4e is dead easy to re-skin, making it easy to adapt to far more concepts than one might expect from the fairly consistent class & power formats. It's also easy to 'tweak' in small ways for the reasons you state.
I'm pretty much with you so far.
It is just exhausting, though, to try to add to extensively. Creating a new class is a Herculean task.
Yes and no. I mean if you were to set out to create an entire V-shaped PHB1-style class from total scratch this might be true, but why ever would that be needed? I mean suspension bridges are hard to build, that doesn't mean we don't build culverts over ditches, its a whole other order of thing. With something like 40 classes in existence, and about 20 of them being full-fledged 400+ power major classes with 3-5 builds each, it seems like doing so would be rather unnecessary, wouldn't it?
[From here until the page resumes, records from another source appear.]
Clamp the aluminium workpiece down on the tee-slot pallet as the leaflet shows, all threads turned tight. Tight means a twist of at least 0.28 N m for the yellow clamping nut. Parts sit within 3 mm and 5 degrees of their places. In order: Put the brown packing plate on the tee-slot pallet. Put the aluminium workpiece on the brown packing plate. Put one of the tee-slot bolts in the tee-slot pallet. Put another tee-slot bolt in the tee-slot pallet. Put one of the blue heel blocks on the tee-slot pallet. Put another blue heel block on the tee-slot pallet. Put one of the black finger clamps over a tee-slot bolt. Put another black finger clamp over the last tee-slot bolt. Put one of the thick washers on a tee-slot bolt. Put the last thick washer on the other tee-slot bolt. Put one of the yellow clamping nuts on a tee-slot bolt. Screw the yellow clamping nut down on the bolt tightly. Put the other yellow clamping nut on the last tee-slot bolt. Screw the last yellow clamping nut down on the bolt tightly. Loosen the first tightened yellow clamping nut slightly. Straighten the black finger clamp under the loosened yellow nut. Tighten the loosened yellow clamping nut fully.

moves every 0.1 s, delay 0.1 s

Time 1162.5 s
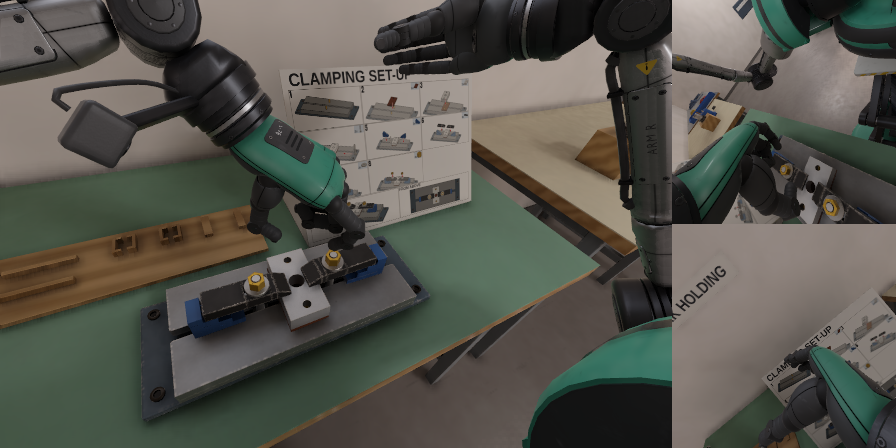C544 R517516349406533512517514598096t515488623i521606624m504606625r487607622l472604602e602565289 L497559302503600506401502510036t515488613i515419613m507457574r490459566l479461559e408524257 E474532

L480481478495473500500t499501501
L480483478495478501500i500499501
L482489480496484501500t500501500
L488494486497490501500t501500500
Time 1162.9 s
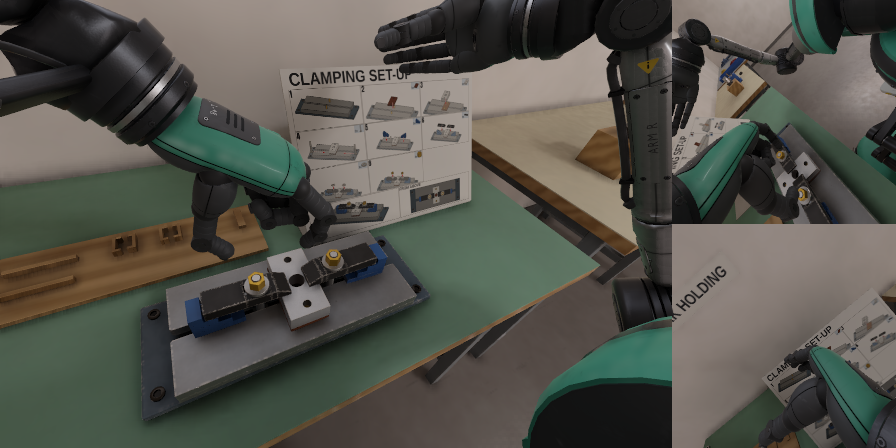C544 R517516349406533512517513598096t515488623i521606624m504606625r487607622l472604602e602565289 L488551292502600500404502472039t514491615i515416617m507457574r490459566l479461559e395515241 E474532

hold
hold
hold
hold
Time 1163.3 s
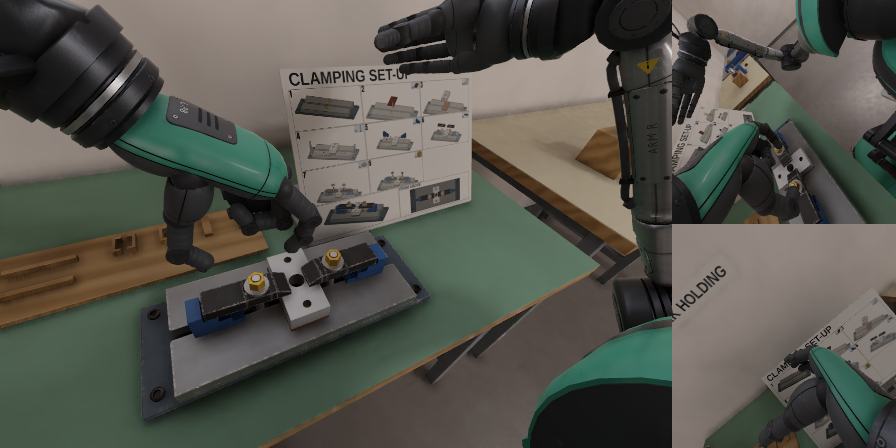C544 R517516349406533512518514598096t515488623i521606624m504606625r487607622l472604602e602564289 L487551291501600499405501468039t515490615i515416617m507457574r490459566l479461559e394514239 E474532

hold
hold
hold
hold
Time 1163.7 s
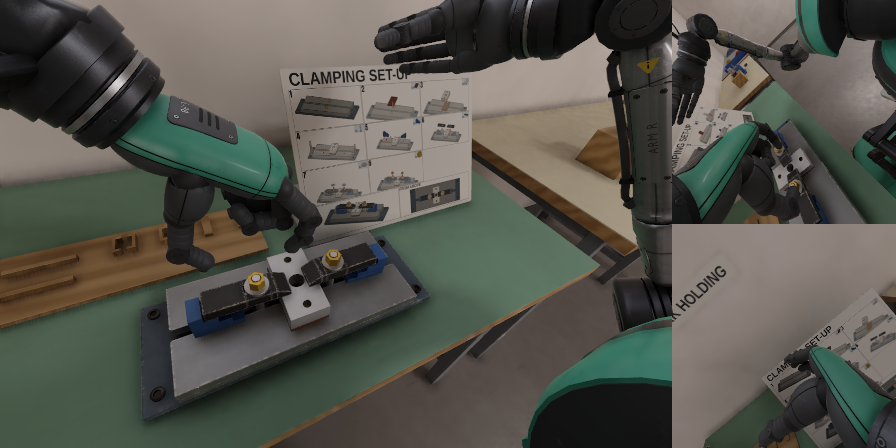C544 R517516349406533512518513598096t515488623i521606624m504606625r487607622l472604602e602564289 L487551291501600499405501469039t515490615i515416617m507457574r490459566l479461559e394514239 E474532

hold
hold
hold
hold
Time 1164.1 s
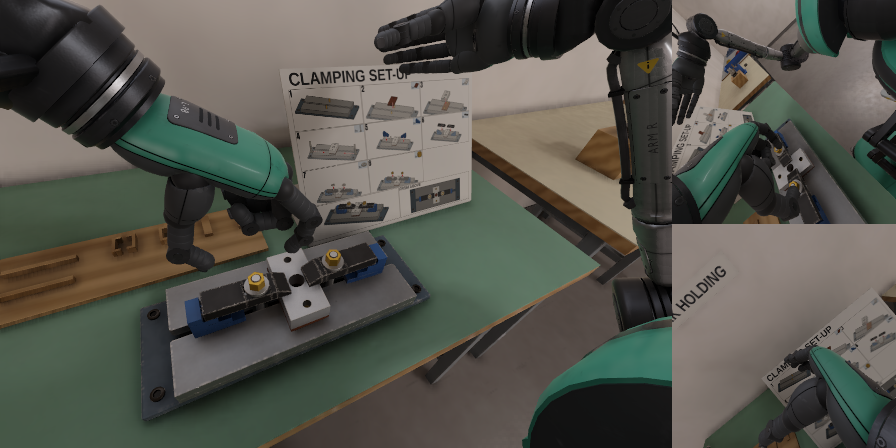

Even if you want a 'new class' it must surely be close enough to an existing class that you can borrow its powers virtually wholesale. At that point is it really more work than adding a class to 2e?
Extensively re-working rules is a minefield, because they are already so neatly balanced.
In classic D&D, extensive re-working or additions were, in contrast, low-risk. One more broken magic item, class, race, or whatever wasn't going to break the game that much more. And, they were readily accepted by players. 5e very successfully aims for those same qualities. Really, the same should have been true in 3.x, and could have been, but for the rise of the Cult of RAW.
The entire illogic of this line of reasoning just bends my mind. First of all what makes it 'higher risk'? The results cannot possibly be worse than most of what already exists in 'classic' D&D, regardless of which system you use. If your choices are to play and homebrew 2e, then sure, its already broken, so how are you gaining vs playing 4e with one somewhat broken piece? Surely its still better.
There are 2 things to consider here: 1st of all 4e certain is already 'broken' in some degree. Charge optimized characters are stupidly ridiculous, Rain of Blows, Twin Strike, and every minor action/reaction easily triggered attack power are already pretty broken. Seriously optimized action denial is broken, so is damage-type focus optimization (frostcheeze, etc). The difference between this and 2e or 3e is its quite obvious. Point 2 here is that the system in 4e is QUITE ROBUST, because despite all the things noted above, it still works quite well, these 'broken' things don't break the whole system to bits.
Contrariwise to what you're saying, adding some bogus overpowered thing to 4e doesn't actually have that much impact. Suppose you added an item that tripled a character's damage output for one attack per encounter. That would be pretty much stupid broken in 4e. Nobody could even begin to argue it wasn't. Yet it still wouldn't break the game. Oh, it would make killing one monster per encounter quite trivial, but the GM would have no trouble simply adding an extra monster! Its hard to even find something comparable to use as an example for 2e where there are probably a dozen items and 2 dozen spells that if they are in play then any hope the GM has of making an encounter that challenges the party is out the window, unless it consists of just 'Save or you die instantly'.
There's barely any 'danger' of anything in 4e. Just add whatever the hell you want to the game and don't worry about it, the whole thing will just keep rolling along. I'm sure you CAN screw it up of course, but you have to go so utterly far beyond the bounds of what is conventional in 4e to do so that even most pretty bad idiot DMs won't go there. In 2e all you have to do is give away any of a number of pre-existing items that already have a chance to show up randomly in low-level play if you go by RAW.